専門は日本政治外交史。博士(政治学)。2013年3月、神戸大学大学院法学研究科博士前期課程修了。2013年9月から2014年6月までアイオワ大学客員研究員。2017年3月、神戸大学大学院法学研究科博士後期課程修了。現在、神戸大学大学院法学研究科特別研究員。

【要旨】

 
  満州事変以降の外務省は重光葵や有田八郎ら「アジア派」がその中心であり、彼らが有していた、現行の国際秩序を打破し、新たな東アジア新秩序を建設するという対外構想は、現状を望む英米諸国との関係悪化の一要因であったとされている。しかし、このことは「アジア派」外務官僚たちが、対英米関係を等閑視していたことを直ちに意味するわけではない。「アジア派」外務官僚たちも、対英米関係の重要性を認識していたことは、先行研究において明らかにされている。つまり、1930年代の外務省は、新秩序建設と対英米関係維持という矛盾する2つの対外構想を同時に追求しなければならなかったのである。いかにしてこの2つの対外構想を両立しようとしたのであろうか。この問いに答えることで、1930年代の外務省の果たした役割を明らかにすることが、本論文の目的である。
 そこで、本稿では「アジア派」の中心人物である重光や有田がなぜ国際秩序の打破を指向するに至ったのか、国際秩序の打破、新秩序の建設過程において、対米関係をいかに位置づけ、他方で米国はそれらをいかに認識していたのかを、当時の東アジア秩序の根幹であった九カ国条約や対中政策に関する対米折衝過程から分析した。また、満州事変以降、傍流となった「英米派」である佐藤尚武の対外構想や、第三極であった「革新派」外務官僚の対外構想を、「アジア派」の対外構想と比較しながら検討することで、特定の人物、集団だけではなく、1930年代の外務省を横断的に把握することを試みた。

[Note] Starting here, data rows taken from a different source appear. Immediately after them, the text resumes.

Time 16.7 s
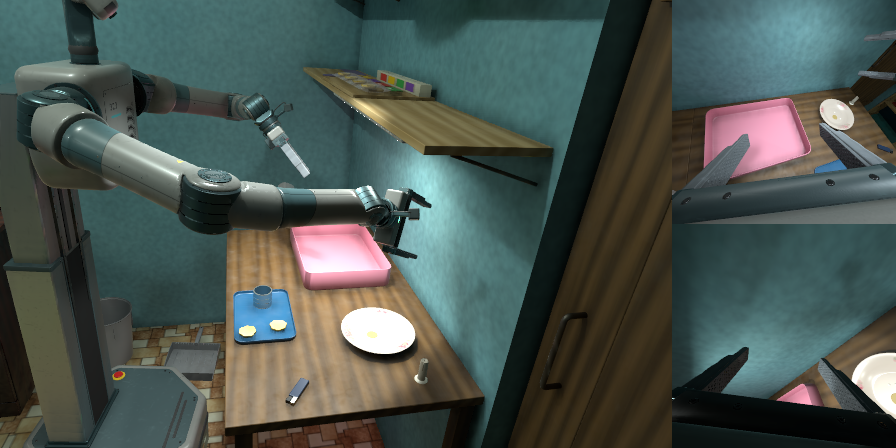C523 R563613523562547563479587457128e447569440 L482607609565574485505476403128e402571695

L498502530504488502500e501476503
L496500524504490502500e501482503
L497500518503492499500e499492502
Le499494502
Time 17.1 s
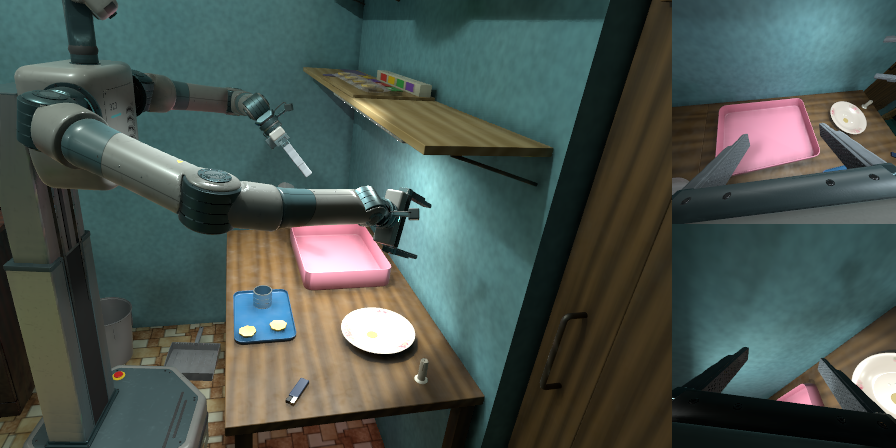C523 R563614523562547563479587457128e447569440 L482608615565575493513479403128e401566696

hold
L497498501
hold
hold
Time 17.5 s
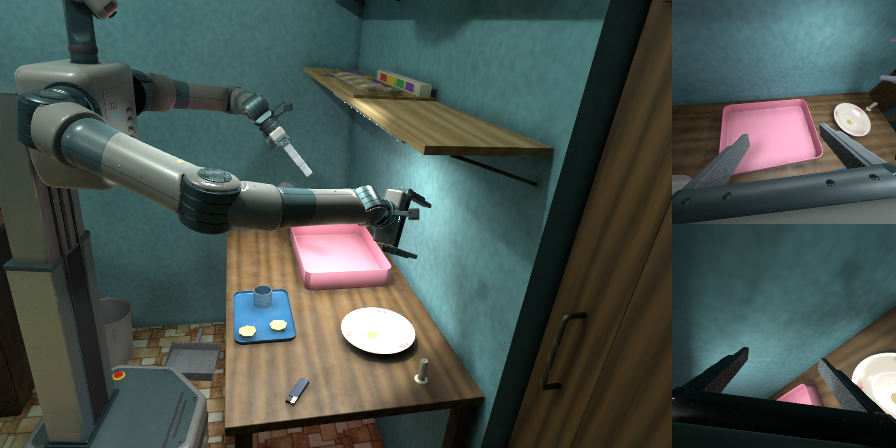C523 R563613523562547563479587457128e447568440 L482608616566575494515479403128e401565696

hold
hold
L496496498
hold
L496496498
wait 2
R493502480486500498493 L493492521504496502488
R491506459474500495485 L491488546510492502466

 その結果、当該期の外務省は、軍部の政治的発言権が増す中で、九カ国条約の運用意図を明確化することで、軍部の無統制な対中進出構想を外交で規定し、対米関係を維持しつつ、東アジア新秩序建設を達成しようとしたこと、他方で、勢力圏外交を展開した外務省は、最後までアメリカの唱える新外交が持つ理想主義との対立を解消することができず、挫折したことが明らかとなった。